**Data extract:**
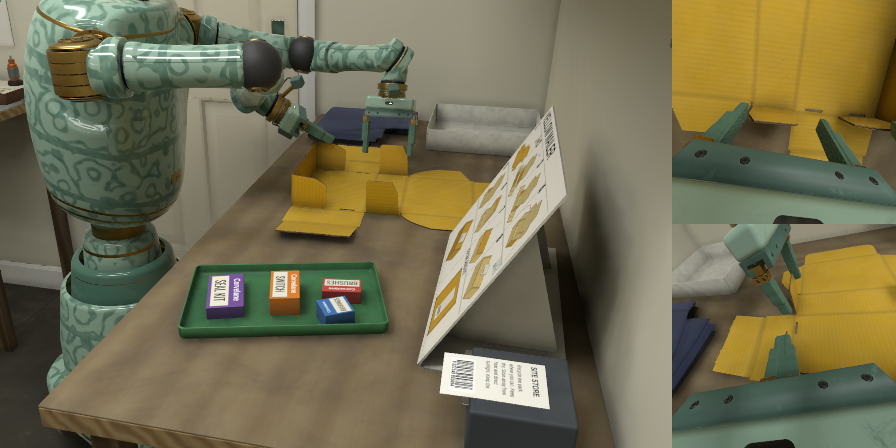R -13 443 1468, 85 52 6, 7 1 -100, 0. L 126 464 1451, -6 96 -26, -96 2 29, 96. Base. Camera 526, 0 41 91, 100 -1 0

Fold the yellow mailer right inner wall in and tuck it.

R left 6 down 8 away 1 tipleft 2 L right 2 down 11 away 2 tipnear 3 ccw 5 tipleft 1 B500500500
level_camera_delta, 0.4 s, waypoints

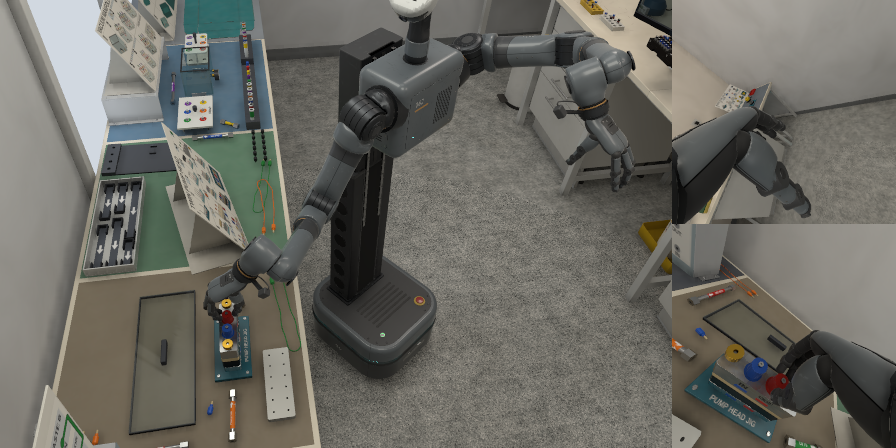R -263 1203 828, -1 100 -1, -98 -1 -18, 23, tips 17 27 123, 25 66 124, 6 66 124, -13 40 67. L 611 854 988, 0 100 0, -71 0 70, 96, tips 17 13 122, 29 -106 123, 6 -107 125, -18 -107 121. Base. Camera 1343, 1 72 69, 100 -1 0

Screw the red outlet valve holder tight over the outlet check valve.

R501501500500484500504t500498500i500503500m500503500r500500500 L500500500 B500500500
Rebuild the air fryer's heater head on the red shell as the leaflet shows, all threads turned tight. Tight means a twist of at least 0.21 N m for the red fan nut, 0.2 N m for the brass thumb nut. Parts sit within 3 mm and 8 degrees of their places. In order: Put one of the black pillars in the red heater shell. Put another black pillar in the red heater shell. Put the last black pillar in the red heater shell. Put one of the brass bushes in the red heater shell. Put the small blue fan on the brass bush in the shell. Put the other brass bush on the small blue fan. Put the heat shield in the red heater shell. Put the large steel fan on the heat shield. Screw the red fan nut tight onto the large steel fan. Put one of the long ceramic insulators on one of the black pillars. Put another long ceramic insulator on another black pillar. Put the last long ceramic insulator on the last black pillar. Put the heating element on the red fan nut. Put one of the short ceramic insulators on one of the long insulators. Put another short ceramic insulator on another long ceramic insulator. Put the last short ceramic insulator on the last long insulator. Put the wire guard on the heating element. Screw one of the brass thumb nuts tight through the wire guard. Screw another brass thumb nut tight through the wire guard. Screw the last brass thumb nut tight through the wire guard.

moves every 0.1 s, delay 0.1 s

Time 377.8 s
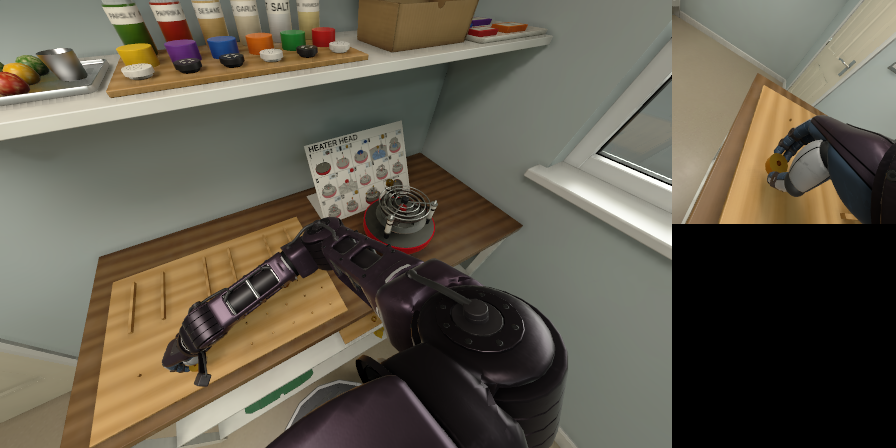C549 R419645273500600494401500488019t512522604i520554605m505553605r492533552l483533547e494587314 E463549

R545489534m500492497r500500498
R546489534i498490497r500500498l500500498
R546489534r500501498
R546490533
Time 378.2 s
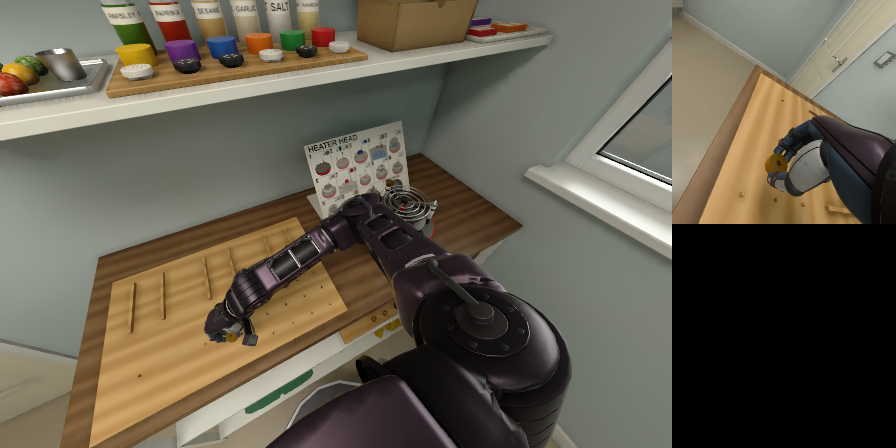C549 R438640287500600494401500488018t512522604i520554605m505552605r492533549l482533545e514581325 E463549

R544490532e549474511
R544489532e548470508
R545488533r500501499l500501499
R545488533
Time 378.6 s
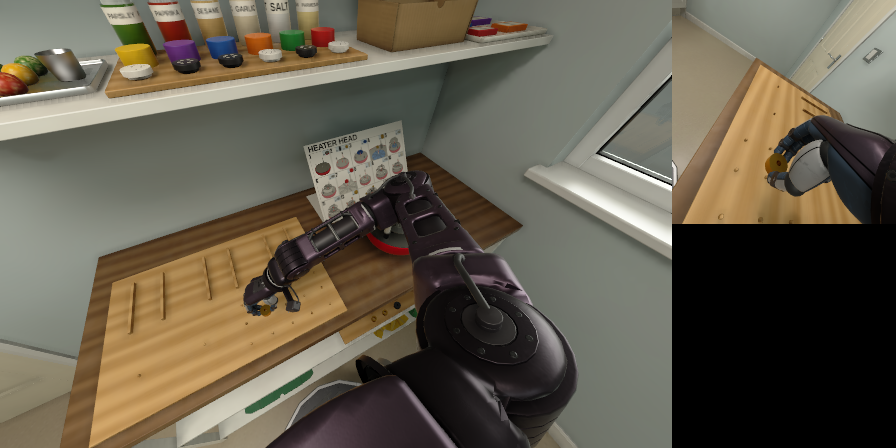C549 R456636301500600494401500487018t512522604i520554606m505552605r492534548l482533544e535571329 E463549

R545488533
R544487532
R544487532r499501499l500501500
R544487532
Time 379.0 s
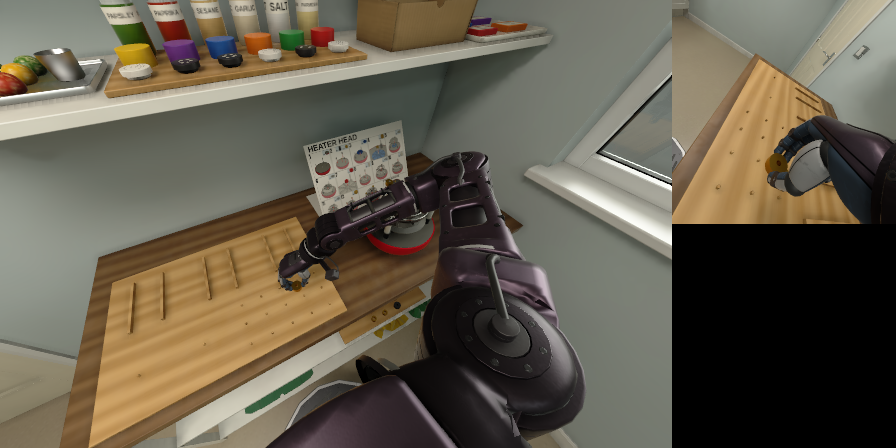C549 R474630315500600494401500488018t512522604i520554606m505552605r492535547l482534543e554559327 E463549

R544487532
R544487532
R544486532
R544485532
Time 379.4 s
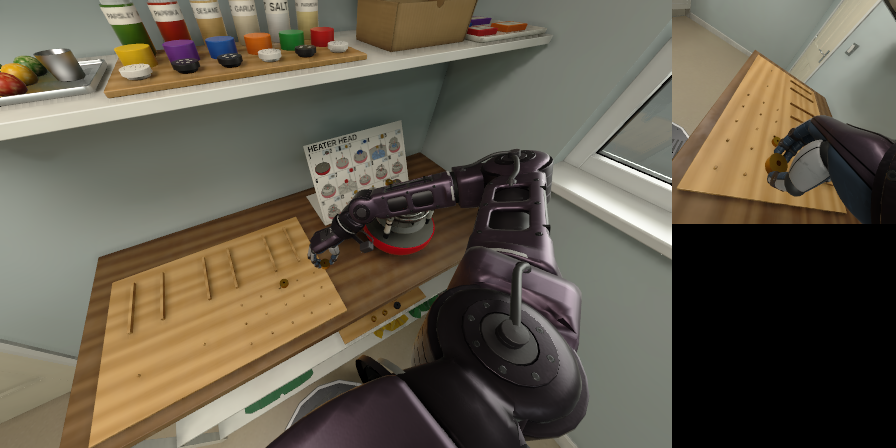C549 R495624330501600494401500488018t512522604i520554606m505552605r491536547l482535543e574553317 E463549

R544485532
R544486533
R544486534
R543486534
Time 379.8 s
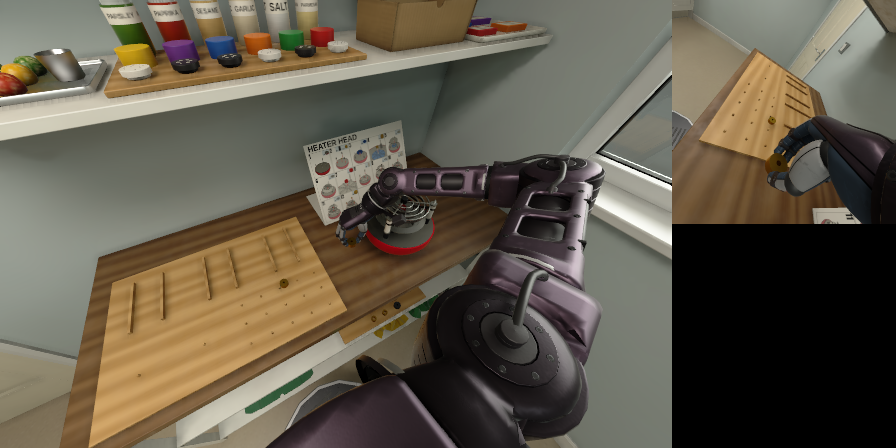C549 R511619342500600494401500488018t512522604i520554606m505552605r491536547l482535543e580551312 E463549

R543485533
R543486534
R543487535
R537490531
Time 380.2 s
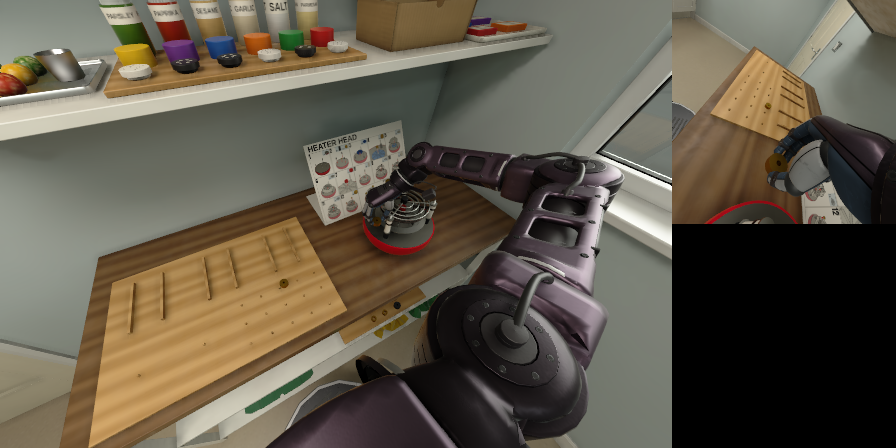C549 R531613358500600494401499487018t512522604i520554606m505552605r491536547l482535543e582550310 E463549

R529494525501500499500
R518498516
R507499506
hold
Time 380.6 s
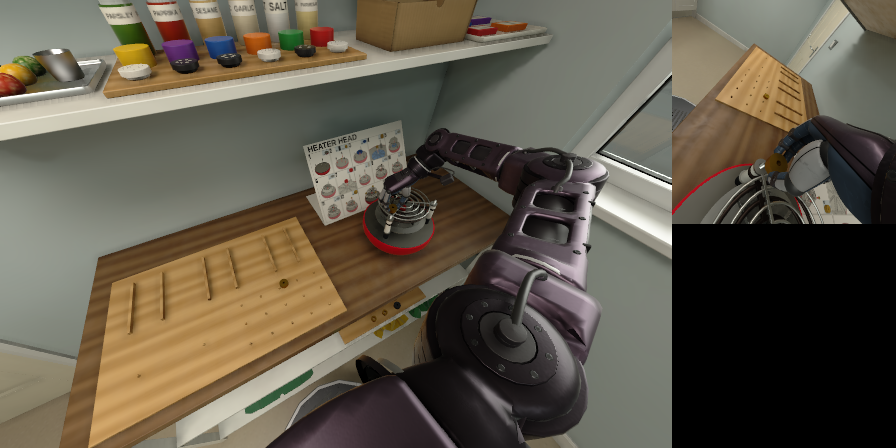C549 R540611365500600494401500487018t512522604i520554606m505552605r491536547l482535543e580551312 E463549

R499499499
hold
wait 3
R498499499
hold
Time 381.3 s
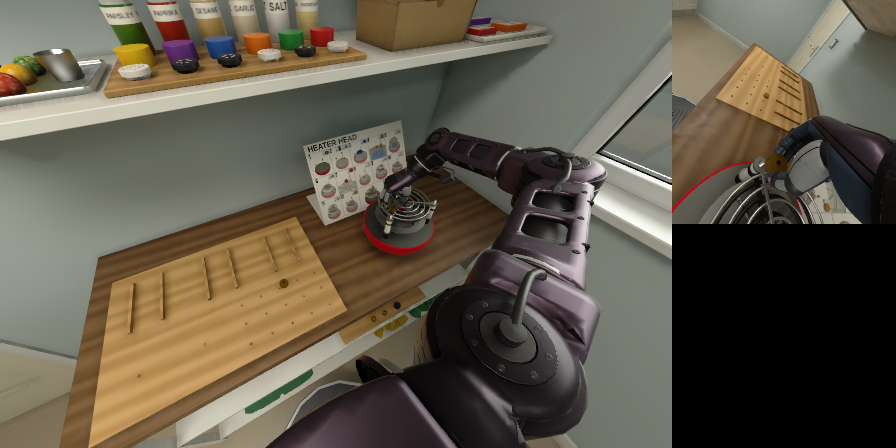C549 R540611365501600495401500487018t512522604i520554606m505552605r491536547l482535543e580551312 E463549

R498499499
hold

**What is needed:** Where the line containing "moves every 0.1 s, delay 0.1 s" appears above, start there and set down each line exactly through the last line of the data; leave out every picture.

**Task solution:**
moves every 0.1 s, delay 0.1 s

Time 377.8 s
C549 R419645273500600494401500488019t512522604i520554605m505553605r492533552l483533547e494587314 E463549

R545489534m500492497r500500498
R546489534i498490497r500500498l500500498
R546489534r500501498
R546490533
Time 378.2 s
C549 R438640287500600494401500488018t512522604i520554605m505552605r492533549l482533545e514581325 E463549

R544490532e549474511
R544489532e548470508
R545488533r500501499l500501499
R545488533
Time 378.6 s
C549 R456636301500600494401500487018t512522604i520554606m505552605r492534548l482533544e535571329 E463549

R545488533
R544487532
R544487532r499501499l500501500
R544487532
Time 379.0 s
C549 R474630315500600494401500488018t512522604i520554606m505552605r492535547l482534543e554559327 E463549

R544487532
R544487532
R544486532
R544485532
Time 379.4 s
C549 R495624330501600494401500488018t512522604i520554606m505552605r491536547l482535543e574553317 E463549

R544485532
R544486533
R544486534
R543486534
Time 379.8 s
C549 R511619342500600494401500488018t512522604i520554606m505552605r491536547l482535543e580551312 E463549

R543485533
R543486534
R543487535
R537490531
Time 380.2 s
C549 R531613358500600494401499487018t512522604i520554606m505552605r491536547l482535543e582550310 E463549

R529494525501500499500
R518498516
R507499506
hold
Time 380.6 s
C549 R540611365500600494401500487018t512522604i520554606m505552605r491536547l482535543e580551312 E463549

R499499499
hold
wait 3
R498499499
hold
Time 381.3 s
C549 R540611365501600495401500487018t512522604i520554606m505552605r491536547l482535543e580551312 E463549

R498499499
hold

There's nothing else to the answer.